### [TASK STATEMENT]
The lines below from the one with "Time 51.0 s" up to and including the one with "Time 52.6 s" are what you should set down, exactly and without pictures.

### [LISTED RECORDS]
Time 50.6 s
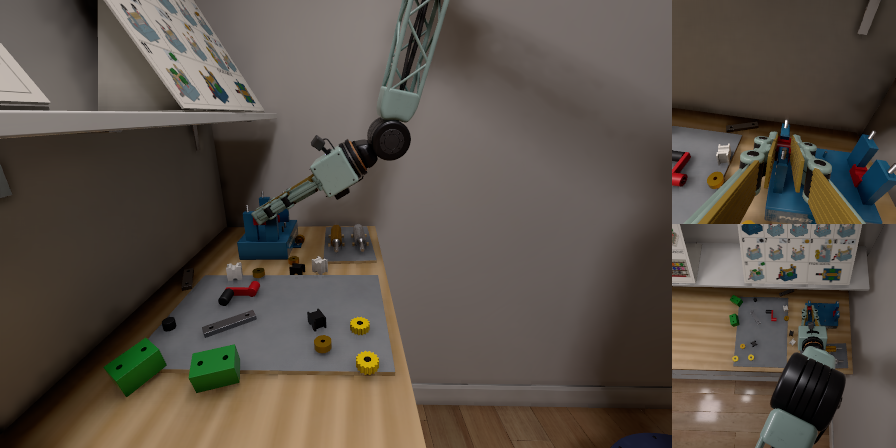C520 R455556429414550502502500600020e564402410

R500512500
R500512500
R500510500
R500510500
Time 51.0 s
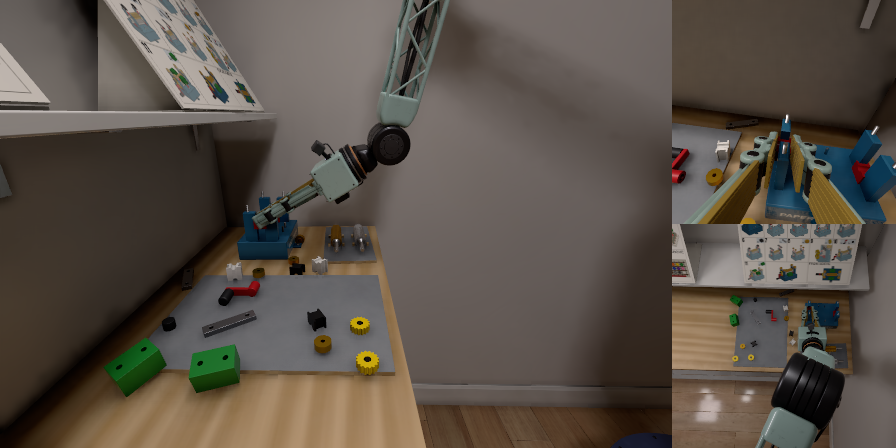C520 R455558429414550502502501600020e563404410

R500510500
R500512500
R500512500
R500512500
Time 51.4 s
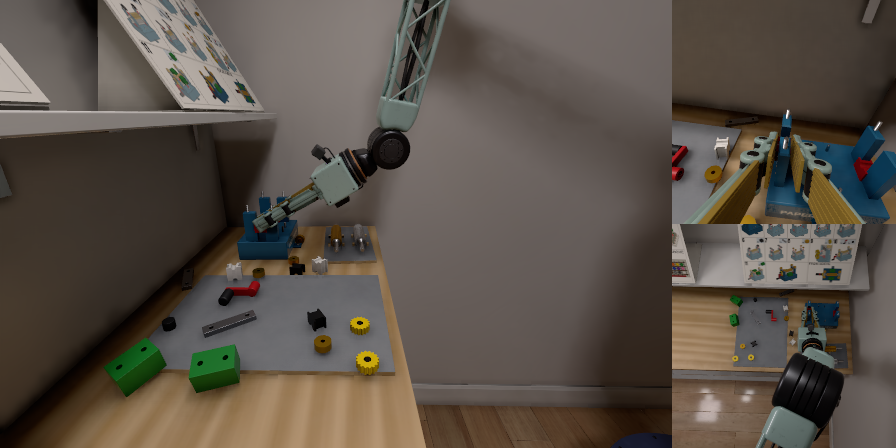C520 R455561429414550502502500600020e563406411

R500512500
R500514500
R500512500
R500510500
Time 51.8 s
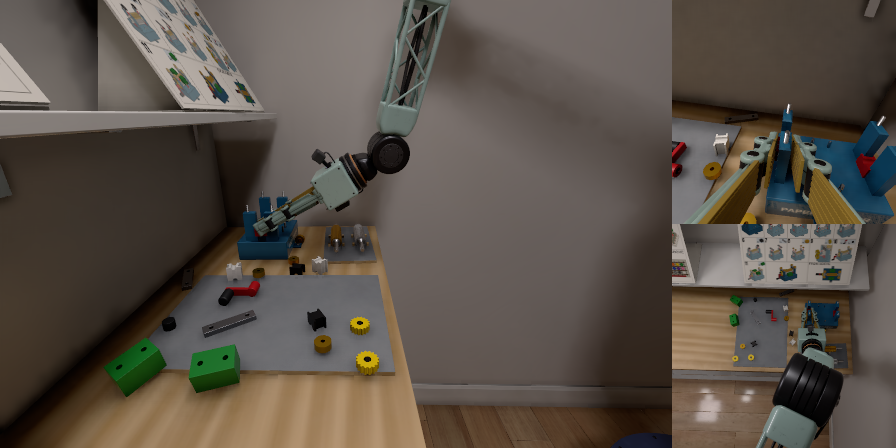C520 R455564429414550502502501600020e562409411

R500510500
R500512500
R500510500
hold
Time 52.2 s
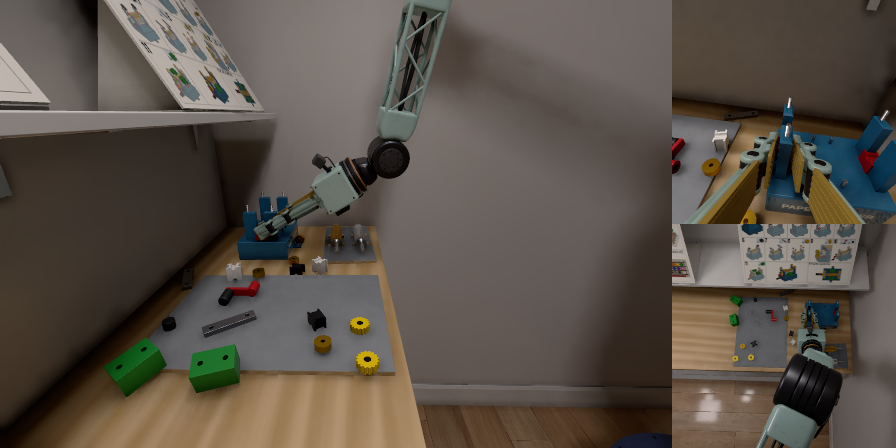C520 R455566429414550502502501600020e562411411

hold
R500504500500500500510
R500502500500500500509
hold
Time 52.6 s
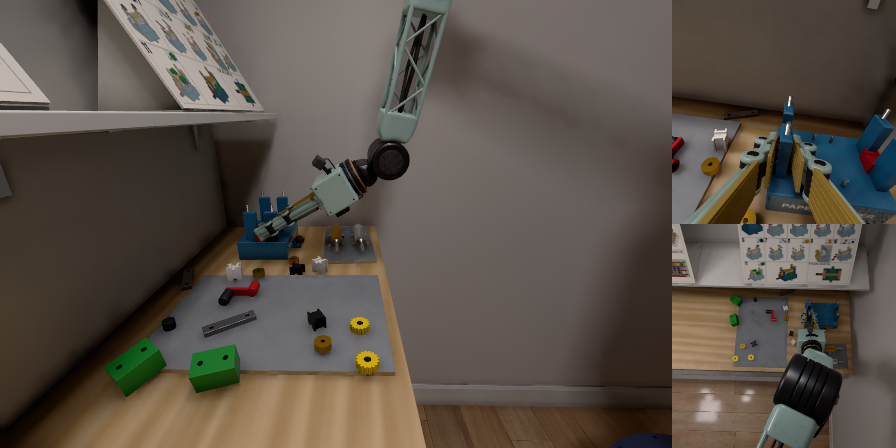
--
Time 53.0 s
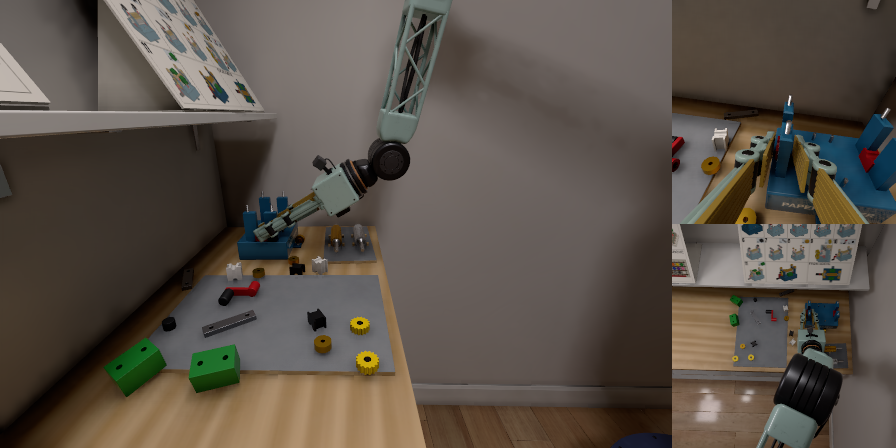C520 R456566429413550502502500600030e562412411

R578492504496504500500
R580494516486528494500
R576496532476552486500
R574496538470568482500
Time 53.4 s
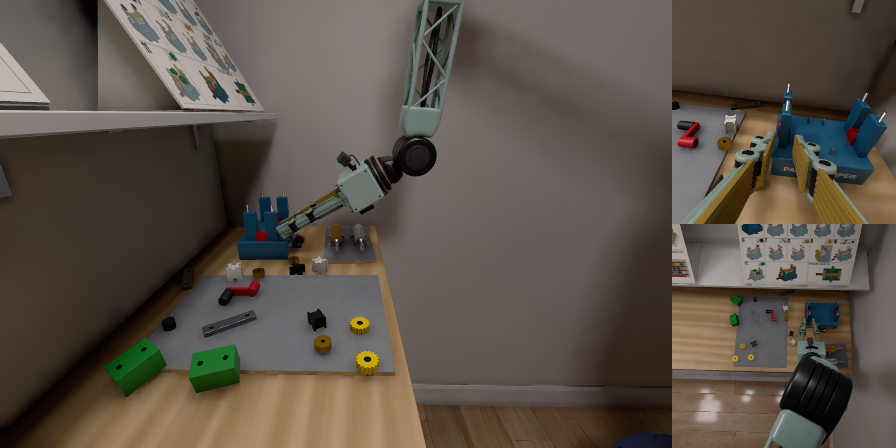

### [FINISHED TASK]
Time 51.0 s
C520 R455558429414550502502501600020e563404410

R500510500
R500512500
R500512500
R500512500
Time 51.4 s
C520 R455561429414550502502500600020e563406411

R500512500
R500514500
R500512500
R500510500
Time 51.8 s
C520 R455564429414550502502501600020e562409411

R500510500
R500512500
R500510500
hold
Time 52.2 s
C520 R455566429414550502502501600020e562411411

hold
R500504500500500500510
R500502500500500500509
hold
Time 52.6 s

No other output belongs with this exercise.